Saturday, October 09, 2010

The lowest lows and the highest highs

Talk about roller coasters (and yes, we were talking about roller coasters.... RAD *is* a roller coaster!) It has been a non-stop one here, for the past week.

Middle-One had been climbing, dropping, flipping and spiralling out of control for a while now. His behavior had escalated to an extreme state of all-the-time deregulation. Last Tuesday he spent four hours controlling the house while Bright-Eyes holed up in my room behind a locked door and I stood guard. Four... hours........... he watched TV, he played video games, he went through drawers (pulled out a long screwdriver) and ate the ice cream. It was a free for all. Until Wednesday...

On Wednesday Middle came home from school to find that all of the TV and video game stuff had been taken out of the living room and all of his possessions had been removed from his room. No stuff, except what is essential... a blanket, one pillow, deodorant, toothpaste & brush. We told him we would give him clothes daily. We also explained that with each day that he followed his goals, he would get one item back.

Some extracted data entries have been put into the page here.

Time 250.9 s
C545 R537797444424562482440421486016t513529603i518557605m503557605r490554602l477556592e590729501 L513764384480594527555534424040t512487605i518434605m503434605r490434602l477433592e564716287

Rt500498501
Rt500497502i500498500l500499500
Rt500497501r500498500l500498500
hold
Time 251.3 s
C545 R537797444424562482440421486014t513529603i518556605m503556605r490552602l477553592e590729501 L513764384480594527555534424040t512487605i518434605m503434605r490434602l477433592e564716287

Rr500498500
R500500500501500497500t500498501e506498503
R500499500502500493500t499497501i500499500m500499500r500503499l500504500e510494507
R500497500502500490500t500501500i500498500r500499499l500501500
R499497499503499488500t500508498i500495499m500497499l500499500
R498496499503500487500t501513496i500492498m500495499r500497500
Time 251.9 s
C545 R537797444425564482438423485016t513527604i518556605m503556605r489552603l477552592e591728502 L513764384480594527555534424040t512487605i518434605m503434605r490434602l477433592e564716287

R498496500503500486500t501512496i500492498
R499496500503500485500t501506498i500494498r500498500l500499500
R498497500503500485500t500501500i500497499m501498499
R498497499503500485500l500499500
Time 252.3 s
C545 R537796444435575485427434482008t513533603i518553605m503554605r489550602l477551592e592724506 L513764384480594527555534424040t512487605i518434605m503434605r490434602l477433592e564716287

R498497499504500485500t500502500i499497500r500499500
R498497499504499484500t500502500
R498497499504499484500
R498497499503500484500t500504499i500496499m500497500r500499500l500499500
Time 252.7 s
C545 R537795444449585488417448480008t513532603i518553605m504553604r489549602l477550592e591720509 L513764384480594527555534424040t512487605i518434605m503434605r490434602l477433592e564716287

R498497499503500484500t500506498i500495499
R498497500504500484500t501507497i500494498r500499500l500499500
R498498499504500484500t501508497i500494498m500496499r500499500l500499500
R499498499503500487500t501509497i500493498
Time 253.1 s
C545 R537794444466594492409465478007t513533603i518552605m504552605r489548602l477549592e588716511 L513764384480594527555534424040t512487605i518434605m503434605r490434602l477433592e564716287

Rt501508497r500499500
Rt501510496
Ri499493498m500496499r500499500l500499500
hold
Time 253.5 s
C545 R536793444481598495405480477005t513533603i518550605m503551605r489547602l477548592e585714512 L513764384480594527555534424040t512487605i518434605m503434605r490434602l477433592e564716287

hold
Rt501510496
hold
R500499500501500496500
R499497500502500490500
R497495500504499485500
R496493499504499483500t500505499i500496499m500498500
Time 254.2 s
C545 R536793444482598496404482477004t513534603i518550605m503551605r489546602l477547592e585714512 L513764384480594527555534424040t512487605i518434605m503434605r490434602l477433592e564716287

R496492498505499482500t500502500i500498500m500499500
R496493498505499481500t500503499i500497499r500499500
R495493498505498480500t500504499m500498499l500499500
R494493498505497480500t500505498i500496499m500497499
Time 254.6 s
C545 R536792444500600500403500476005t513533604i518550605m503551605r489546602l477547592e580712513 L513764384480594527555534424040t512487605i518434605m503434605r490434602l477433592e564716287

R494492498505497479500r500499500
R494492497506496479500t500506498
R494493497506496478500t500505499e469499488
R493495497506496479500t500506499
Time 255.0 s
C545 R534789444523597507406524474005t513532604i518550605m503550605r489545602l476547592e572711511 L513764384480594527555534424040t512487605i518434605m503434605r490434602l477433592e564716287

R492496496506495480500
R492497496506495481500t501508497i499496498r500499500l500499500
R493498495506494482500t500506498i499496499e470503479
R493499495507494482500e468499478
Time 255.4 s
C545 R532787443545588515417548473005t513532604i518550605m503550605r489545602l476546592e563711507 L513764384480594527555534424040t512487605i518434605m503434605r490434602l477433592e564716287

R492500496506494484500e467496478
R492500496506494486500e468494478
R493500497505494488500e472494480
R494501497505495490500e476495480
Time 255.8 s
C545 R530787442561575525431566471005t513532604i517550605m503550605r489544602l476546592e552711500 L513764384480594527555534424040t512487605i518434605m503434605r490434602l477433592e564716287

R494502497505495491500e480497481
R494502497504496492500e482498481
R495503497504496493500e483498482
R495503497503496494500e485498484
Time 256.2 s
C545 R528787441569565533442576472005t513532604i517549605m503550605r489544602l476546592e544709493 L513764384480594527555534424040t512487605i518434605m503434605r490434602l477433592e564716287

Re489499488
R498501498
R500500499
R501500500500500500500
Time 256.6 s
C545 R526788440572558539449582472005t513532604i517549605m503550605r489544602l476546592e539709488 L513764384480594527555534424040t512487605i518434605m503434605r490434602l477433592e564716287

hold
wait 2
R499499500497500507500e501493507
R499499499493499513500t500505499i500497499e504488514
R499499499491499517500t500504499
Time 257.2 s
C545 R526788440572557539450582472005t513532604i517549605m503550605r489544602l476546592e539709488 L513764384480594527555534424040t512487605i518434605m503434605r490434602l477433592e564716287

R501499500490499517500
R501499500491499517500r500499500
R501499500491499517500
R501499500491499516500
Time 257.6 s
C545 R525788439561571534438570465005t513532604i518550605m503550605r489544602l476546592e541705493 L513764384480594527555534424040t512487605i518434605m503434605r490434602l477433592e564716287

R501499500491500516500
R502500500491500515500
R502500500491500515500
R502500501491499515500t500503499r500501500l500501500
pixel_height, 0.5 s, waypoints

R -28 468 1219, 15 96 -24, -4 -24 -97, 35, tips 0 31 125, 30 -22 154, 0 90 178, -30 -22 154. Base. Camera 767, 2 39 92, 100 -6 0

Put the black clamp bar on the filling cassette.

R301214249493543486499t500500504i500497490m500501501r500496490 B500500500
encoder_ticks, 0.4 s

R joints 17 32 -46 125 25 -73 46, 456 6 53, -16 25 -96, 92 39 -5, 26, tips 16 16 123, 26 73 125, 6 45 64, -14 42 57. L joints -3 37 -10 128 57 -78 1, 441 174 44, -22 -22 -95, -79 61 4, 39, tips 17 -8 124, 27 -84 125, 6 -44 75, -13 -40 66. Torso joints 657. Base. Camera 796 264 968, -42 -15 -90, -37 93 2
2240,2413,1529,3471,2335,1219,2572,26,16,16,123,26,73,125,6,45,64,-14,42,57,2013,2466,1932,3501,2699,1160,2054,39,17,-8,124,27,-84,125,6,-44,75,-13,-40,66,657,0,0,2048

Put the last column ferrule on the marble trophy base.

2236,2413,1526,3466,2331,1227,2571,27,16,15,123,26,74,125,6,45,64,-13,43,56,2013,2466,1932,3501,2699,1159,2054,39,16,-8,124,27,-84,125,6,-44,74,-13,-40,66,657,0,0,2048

"can I pick the one item?"

"No"

The next three days were heavenly. It defies explanation. We had a polite, respectful, attentive, caring, remorseful child. I don't know how... but we saw it with out own eyes. He did his chores. He did extra chores. He was given little bits of privileges (10 minutes of outside time, some quiet reading time) no TV, no playing with friends or his brother. He didn't seem to mind. He actually sat and talked to us... astounding!!!!! Our AT just told us to enjoy it while it lasts.

Today was the fourth day. The end of heaven. The day the music died.......

Today he got bored. Oh whoa is meeeeeeeeeee...... there is nothing to do... well there is reading... well he did get to go outside for longer. But, it's not enough. He got bored. It was out fault (isn't everything really?).

We could see things going south and we tried to talk to him and help him stay on track but there was no preventing this train from derailing.

When he exploded he really exploded.

He banged on a Plexiglas window until he pushed out the window frame and bent the pane. He tried to hit Mr. T (Mr. T blocked it)and grabbed Mr. T's reading glasses off his face and crumbled them (yes Really!!!) in his fist.



Mr. T ended up restraining Middle until I came arrived on the scene.


I wonder if we will climb back up now, or go into a spin... I HATE roller coasters!!!!

Friday, October 01, 2010

Today in Attachment Therapy

Middle-One decided he was done. At the end of his rope. Had gone as far as he could go. He came to a hurdle that is too high.

Therapy (for him) is over.

He can not face the emotional darkness that is his birthmother.

Like magic, when she is discussed, he shuts down. Today AT wanted to try again to get him to talk about her and his feelings. He wouldn't. He simply said he couldn't do it.

She explained to him that this means he doesn't want to join his family and get better. He shrugged and reiterated that he couldn't.

You can take a horse to water... you can pour it on him, sprinkle him with it, even submerge him in it...but you can not make him drink.

AT and i discussed ways of keeping the refreshment of the water ever present and available. Waiting for a break in his shield or a chink in his armour. We will hope that one day he will drink.

Until then, therapy (for him) is over. He will go to session and AT will ask him if he is ready yet to work. If he says no, it's no.

We will pray for the day that he say "yes", and hope we make it to that day.